(…) Puedes imaginarte mi alegría, mi orgullo y todo lo que quieras por esos sacerdotes que son heroicos hasta decir basta, alegres, humildes y dóciles. ¡Jamás encuentran tropiezo, nada es difícil, todo se puede! Para mi son estímulo permanente y fuente de maravillosa paz. ¡Otro gran milagro de la Gracia…!
Cuando pienso que pronto seremos veinte, la misión se me hace pequeña. ¡Son ahora cinco y atienden con frecuencia increíble, dadas las distancias y penalidades de los caminos, más de 100 iglesias repartidas en 16.000 Km2! De los datos de la estadística de la Curia, (y diario de viajes y labor que también llevamos), leía ayer y gozaba con toda el alma, que en estos meses de trabajo hemos hecho unos seis mil bautizos, entre otras cosas. ¿Verdad que es para quererlos a rabiar?
Son la admiración de estas gentes: no piden nada, se contentan con todo, comen lo que ellos, duermen en un rincón o en el camino, no tienen medida en nada que sea servir, atenderlos, quererlos. ¡Esta es la gracia y la garantía del éxito de sus tareas! Cuando ahora leo a San Pablo y sus andanzas evangélicas y miro a estos hermanos míos, siento envidia y unas ganas tremendas de imitarlos (…)
(…) Todos mis curicas están buenos gracias a Dios y a la Reina de los caminantes y al Santo Ángel Custodio. No es sólo por decirlo: a poco de llegar tuvieron que lanzarse a conocer, y luego atender la parte de territorio que les tocó en suerte: al principio y por unos días los acompañé yo (mientras se soltaban a montar a caballo y se hacían el ánimo a los caminos) y luego ellos a diario a sus tareas. A poco uno de ellos, galleguiño, salió disparado de la caballería y cuando despertó se encontró solo, molido todo el cuerpo y a más de cuatro horas de camino del primer poblado que tuvo que hacer a pie, pues no pudo volver a montar siquiera en su caballo…

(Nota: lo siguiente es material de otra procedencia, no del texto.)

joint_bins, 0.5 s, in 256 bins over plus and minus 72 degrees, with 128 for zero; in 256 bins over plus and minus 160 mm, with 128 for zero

Me avisaron (estaba lejos yo) y como no hay médicos y no se sabía qué podía tener “por dentro” (la noticia era que “el padrecito se golpeó duro”) fui lo más pronto que pude: quince horas a caballo a marchas forzadas. Lo encontré tan contento y satisfecho, lo miré bien y no tenía nada importante; me lo llevé a Yauyos, lo dejé allí de “descanso y decoloración” durante un par de semanas y otra vez al monte.
Ahora me dicen que monta mejor y más seguro que nunca y que “el Custodio le ha enseñado más en un porrazo que un profesor de equitación en diez años”. Y es verdad, todos hemos aprendido en la misma escuela y con el mismo maestro”.